The name Cambeba seems to have been applied by other neighboring tribes and refers to the Omagua custom of flattening their children's heads by binding a piece of wood to the forehead soon after birth. Omagua women would jeer at the women from other tribes, saying that their heads were "round like those of forest savages." In the 18th century, the Omaguas would point out to travelers that their flattened foreheads were a sign of cultural superiority over their neighbors, and for a long time they resisted abandoning this custom, even under missionary pressure.[2]

Pre-Columbian era

[edit]
An Omagua village, painted by George Catlin between 1854 and 1896.

Recent archaeological work has revealed evidence of semi-domesticated orchards, as well as vast areas of land enriched with terra preta.
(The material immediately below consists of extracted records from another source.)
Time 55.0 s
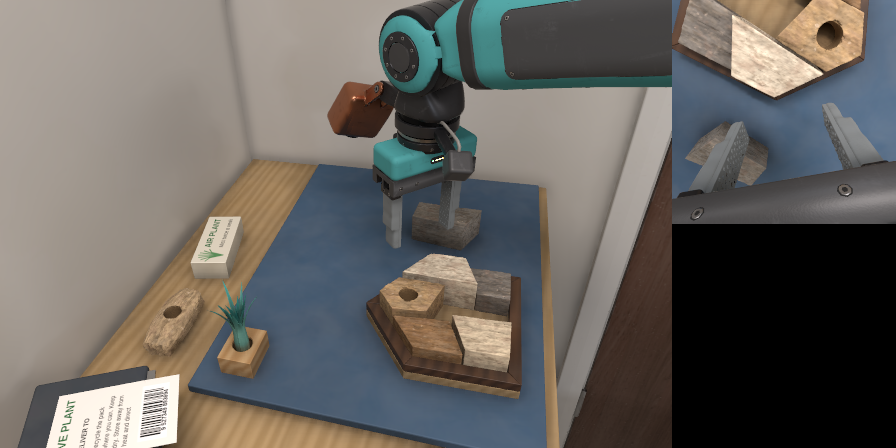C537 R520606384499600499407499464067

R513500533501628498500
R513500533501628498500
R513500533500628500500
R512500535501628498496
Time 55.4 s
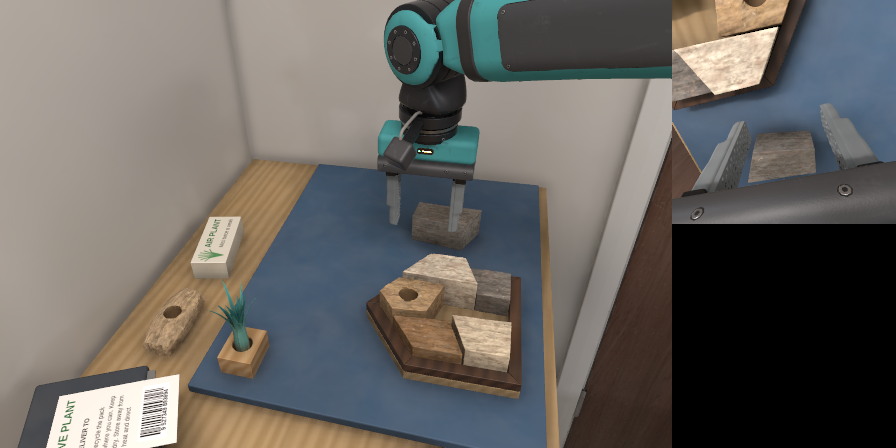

Both of these discoveries, along with Cambeba ceramics discovered within the same archaeological levels, suggest that a large and organized civilization existed in the area prior to European contact.[3] There is also evidence for complex large-scale, pre-Columbian social formations, including chiefdoms, in many areas of Amazonia (particularly the inter-fluvial regions) and even large towns and cities.[4] Amazonians may have used terra preta to make the land suitable for the large-scale agriculture needed to support dense populations and complex social formations such as chiefdoms.[4]

Earliest European contact

[edit]
Omagua Indians, painted by Antonio Zeno Shindler in 1893.

Fabulous stories about the wealth of the Cambeba and the search for El Dorado led to several early expeditions into their country, including those of Georg von Speyer in 1536, of Philipp von Hutten in 1541 and of Pedro de Ursúa in 1560.[5][6][7] In 1541 Hutten led an exploring party of about 150 men, mostly horsemen, from Coro on the coast of Venezuela into the Llanos, where they engaged in battle with a large number of Cambebas and Hutten was severely wounded.[8] In 1560 Pedro de Ursúa even took the title of Governador del Dorado y de Omagua. Alexander von Humboldt referred to the supposed location of the mythical golden city, "El Dorado de las Omaguas", as being "between the sources of the Rio Negro, of the Uaupes (Guape), and of the Jupura or Caqueta."[9]
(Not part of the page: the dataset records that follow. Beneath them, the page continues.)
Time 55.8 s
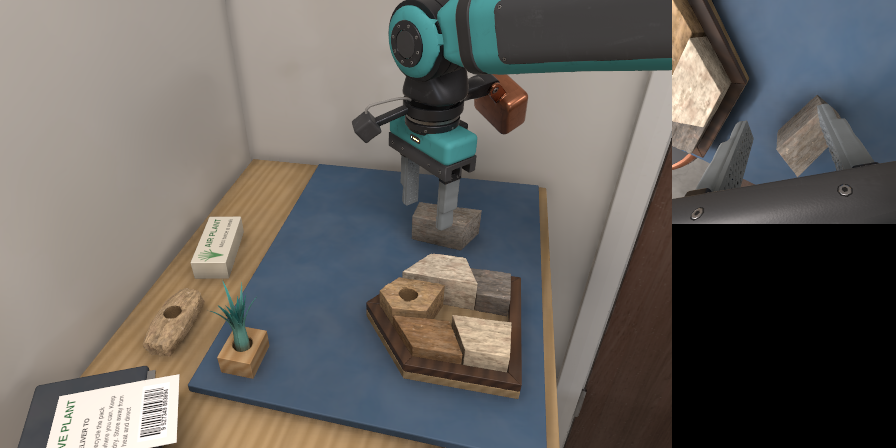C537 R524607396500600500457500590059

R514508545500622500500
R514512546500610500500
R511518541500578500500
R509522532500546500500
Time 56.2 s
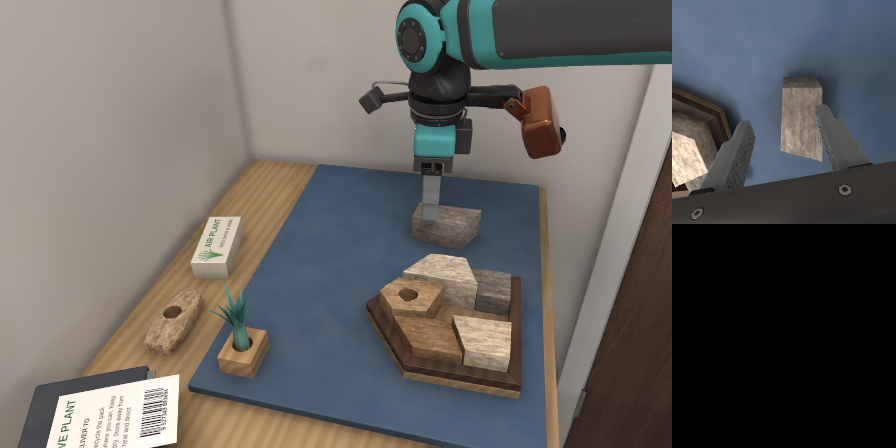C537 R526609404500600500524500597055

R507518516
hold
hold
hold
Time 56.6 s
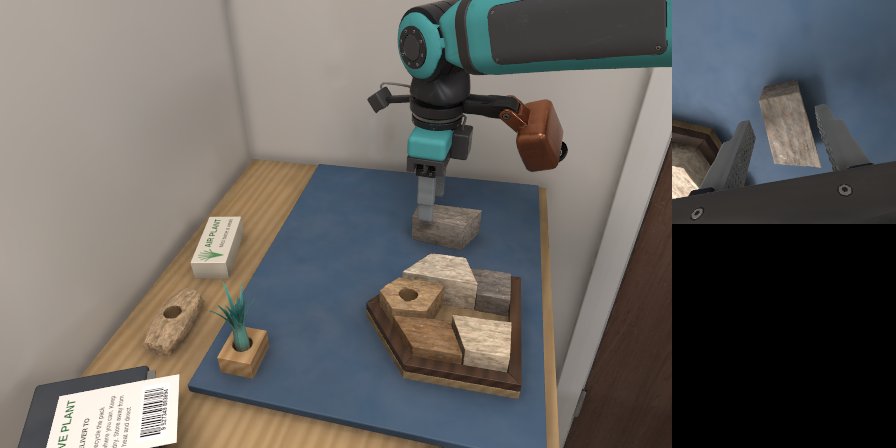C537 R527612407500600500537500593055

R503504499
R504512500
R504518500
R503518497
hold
The Spanish explorer Francisco de Orellana, who was the first European to navigate the full length of the Amazon River (1541–42), reported densely populated regions running hundreds of kilometers along the river, although the people there left no lasting monuments, possibly because they used local wood as their construction material. While it is possible Orellana may have exaggerated the level of development among the Amazonians, their semi-nomadic descendants are distinguished by having a hereditary yet landless aristocracy, a historical anomaly for a society without a sedentary, agrarian culture. This suggests they once were more settled and agrarian but became nomadic after the demographic collapse of the 16th and 17th century, due to European-introduced diseases such as smallpox and influenza, while still maintaining certain traditions. Moreover, many indigenous people adapted to a more mobile lifestyle in order to escape colonialism. This might have made the benefits of terra preta, such as its self-renewing capacity, less attractive—farmers would not have been able to employ the renewed soil as they migrated for safety.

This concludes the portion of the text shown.